This paper aims to present and then resolve the thermodynamic inconsistencies inherent in the usual Boussinesq model, especially with respect to the second law, and to highlight the effects of the correction.
The Boussinesq model (i.e. still assuming ▽v=0) is made thermodynamically consistent by maintaining in the heat equation, primarily the work of pressure forces, secondarily the heat generated by viscous friction. Numerically speaking, the modifications are very easy and hardly affect the computing time. However, new non‐dimensional parameters arise, especially the non‐dimensional adiabatic temperature gradient, ϕ.

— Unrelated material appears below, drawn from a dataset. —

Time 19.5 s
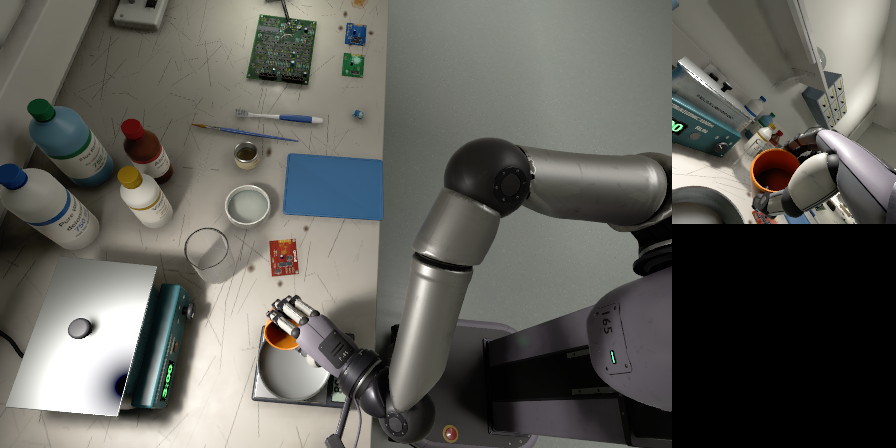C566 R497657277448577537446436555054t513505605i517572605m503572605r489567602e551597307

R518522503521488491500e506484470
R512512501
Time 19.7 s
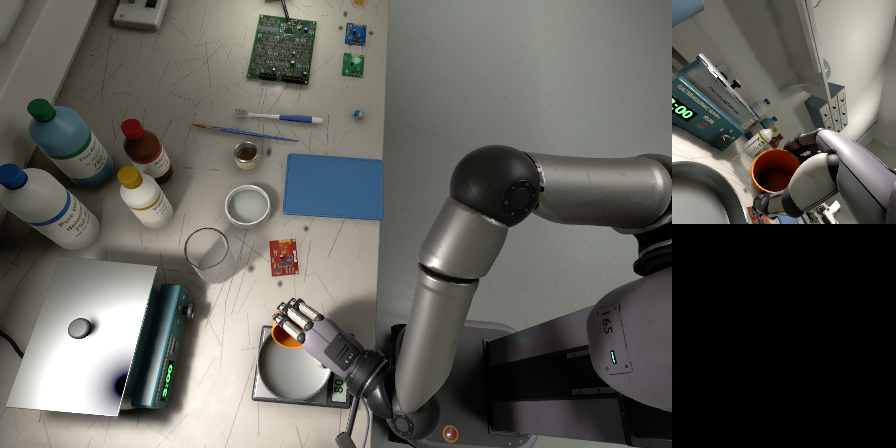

There are presented and interpreted results of systematic numerical simulations done for a two‐dimensional square differentially‐heated cavity filled with air at 300K, with Rayleigh number ranging from 3,000 to 108 and ϕ ranging from 10−3 to 2. All configurations are stationary and the fluid is far from its critical state. Nevertheless, the pressure‐work effect (similar to the piston effect) enhances the heat transfer while diminishing the convection intensity. The magnitude of this effect is non‐negligible as soon as ϕ reaches 0.02.
The domain where the thermodynamic Boussinesq model must be used encompasses configurations relevant to building engineering.
Exact second‐law analyses can be developed with the so‐corrected model.